In review of the literature, the authors noted a paucity of information regarding the extent of involvement of GE mucosa, its surgical correction, and technique in BOAS. Bedford described transient and dynamic displacement of the GE mucosa on inspiration into the aditus laryngitus and then returning to its normal subepiglottic anatomic position upon expiration in dogs with BOAS.¹⁵

The authors describe a case of static displacement of edematous GE mucosa, leading to sustained obstruction of the larynx and rima glottidis with accompanying epiglottic entrapment. Transient displacement of the GE mucosa back into its normal subepiglottic anatomic position was not observed during expiration in this patient, which has been described by Bedford. Traditional surgical management of the GE mucosa has involved resection of mucosa with scissors and then allowed to heal by second intention in patients with dynamic displacement of the GE mucosa.¹⁵

An intraoperative decision for the surgical margins of the GE mucosa was made subjectively. The redundant GE mucosa was resected to the level of the GE fold. Resection at this level was made with the goal to create both a confluent mucosal surface with a minimal amount of tension and redundant mucosa upon closure. Alternatively, the use of a CO₂ laser for tissue cutting and coagulation on mucosal surfaces could be used to perform this surgical procedure.¹⁶

A potential complication with primary closure of the GE mucosa includes concern against excessive tension between the epiglottis and the GE mucosa. This tension could lead to increased luminal exposure of the glottis with a resulting increased risk for aspiration pneumonia. In the long term, stricture formation at the surgical wound site could lead to a tethering effect on the epiglottis and conceivably cause a similar effect.

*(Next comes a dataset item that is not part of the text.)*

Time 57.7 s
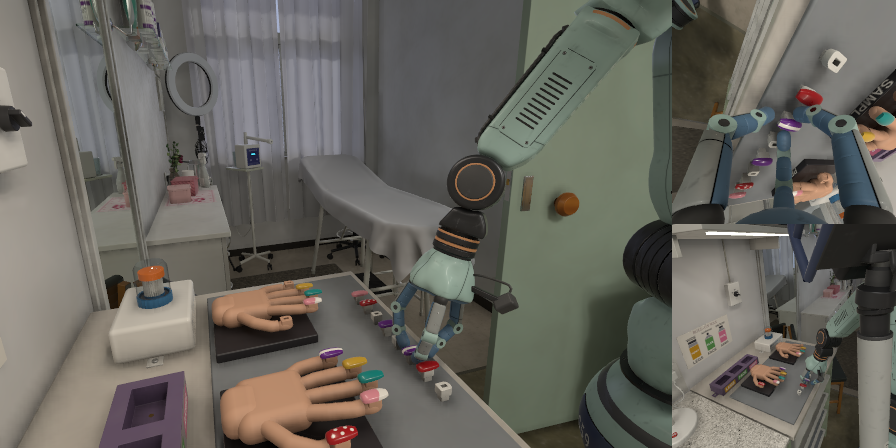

Fluoroscopic assessment of epiglottic function prior to or subsequent to definitive surgery would have been ideal in this case. A fluoroscopic study was not performed in this case because of the emergent nature, acute decompensation, and concerns regarding anesthetic duration. At the time of writing, the patient has shown no signs of increased or chronic coughing and has not been diagnosed with aspiration pneumonia (10 mo postoperative).

Conclusion

This case report is a unique presentation of BOAS that exemplifies how increased negative pressure within the airway can lead to edema and displacement of the GE mucosa, causing complete obstruction of the larynx, epiglottis, and rima glottidis. To the authors' knowledge, there is no literature describing complete obstruction of the larynx and rima glottidis by edematous GE mucosa in dogs secondary to BOAS. Additionally, the authors describe a novel technique for primary closure of the GE mucosa in two separate, simple continuous suture patterns. In this patient, the obstruction of the rima glottidis was the most significant component contributing to acute dyspnea. Surgical resection and primary closure of the GE mucosa resolved this patient's dyspnea, and no further complications were observed.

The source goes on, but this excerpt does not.